Religion
- Affiliation: Hinduism
- District: Chennai
- Deity: Padmavathi
- Festivals: Varalakshmi Vratam, Vasanthotsavam, Pavithrotsavam, Theppotsavam, Brahmotsava, Karthika Deepam, Panchami Theertham, Navaratri

Location
- Location: Gopathi Narayanaswamy Road, T. Nagar
- State: Tamil Nadu
- Country: India
- Interactive map of T. Nagar Padmavathi Temple
- Coordinates: 13°02′43″N 80°14′29″E﻿ / ﻿13.0452°N 80.2415°E

Architecture
- Type: Dravidian architecture

Specifications
- Temple: One
- Elevation: 29.87 m (98 ft)

= T. Nagar Padmavathi Temple =

Hindu temple in Chennai district, Tamil Nadu, India

Padmavathi Temple is a Lakshmi temple situated on Gopathi Narayanaswamy (G. N. Chetty) Road at T. Nagar in Chennai district of Tamil Nadu state in India.

== Location ==
Padmavathi temple is located with the coordinates of at T. Nagar, Chennai.

== Speciality ==
This is the first temple constructed in the country by TTD (Tirumala Tirupati Devasthanams) which is dedicated to a goddess exclusively for Padmavathi (the divine consort of Venkateswara).

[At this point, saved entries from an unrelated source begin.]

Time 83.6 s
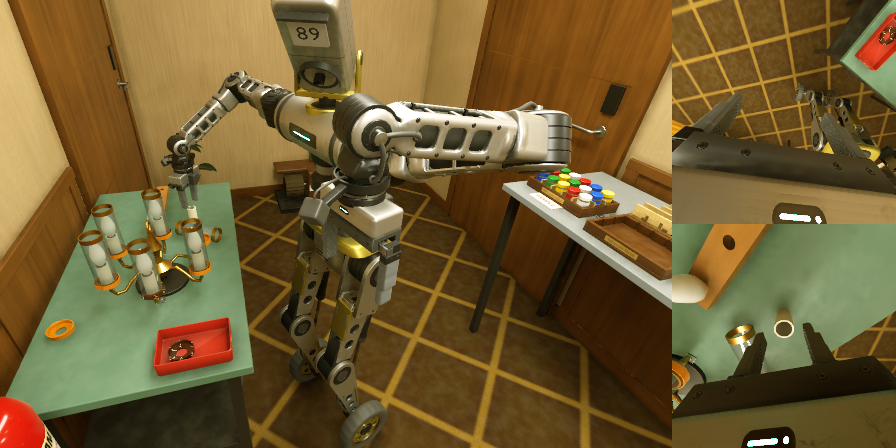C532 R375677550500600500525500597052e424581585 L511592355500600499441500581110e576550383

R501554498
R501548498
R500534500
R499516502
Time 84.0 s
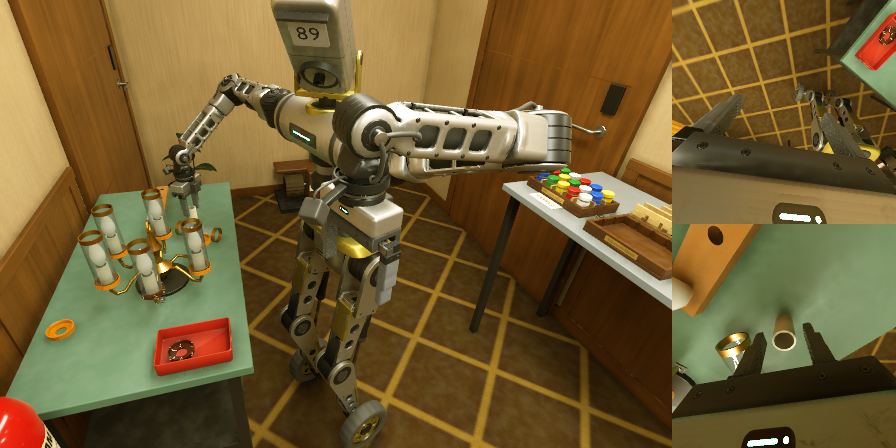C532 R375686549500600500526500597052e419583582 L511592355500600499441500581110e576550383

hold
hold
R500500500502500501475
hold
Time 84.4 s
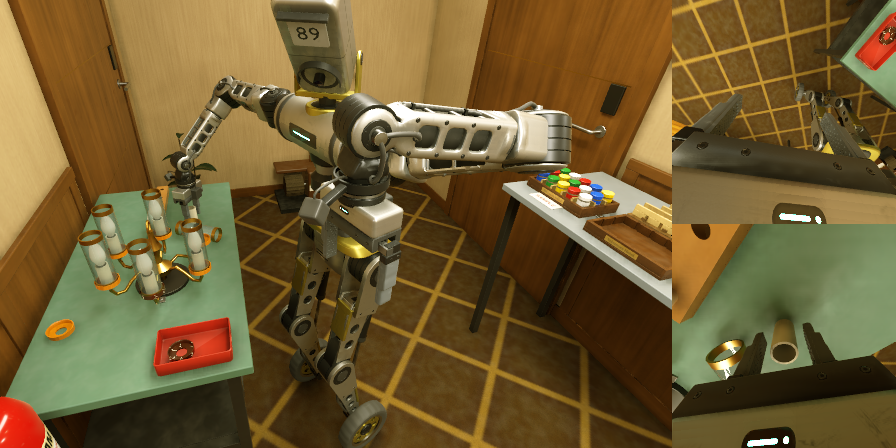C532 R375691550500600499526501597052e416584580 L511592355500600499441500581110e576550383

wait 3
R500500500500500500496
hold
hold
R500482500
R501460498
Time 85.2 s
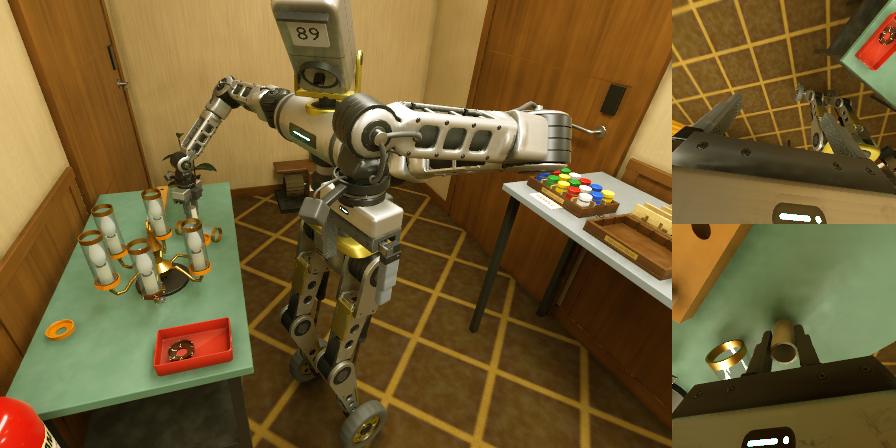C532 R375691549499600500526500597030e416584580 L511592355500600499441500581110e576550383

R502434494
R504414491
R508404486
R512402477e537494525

This is the second temple in Chennai built by TTD while the first one was dedicated to lord Venkateswara, constructed near to this temple.
== Temple land donation ==
The land for this temple was donated by an yesteryear's cine actress viz., Kanchana and her sister, who are ardent devotees of lord Venkateswara.

== Foundation ==
The foundation stone laying ceremony for constructing the temple, in a piece of land of about 6 ground (34 cents), was organised on 13 February 2021 by TTD. Kanchi seer Vijayendra Saraswati Swamigal performed the Bhoomi puja.

== Construction ==
The temple is constructed at a cost of about ₹10 crore and the temple and the tower are built in such a way that they appear similar to the goddess Padmavathi temple at Tiruchanur (Alamelu Mangapuram) in Tirupati.
== Mahakumbhabhishekam ==
The Mahakumbhabhishekam of the temple was ceremoniously performed on 17 March 2023 at its new temple complex at G. N. Chetty Road, T. Nagar, Chennai, by the TTD.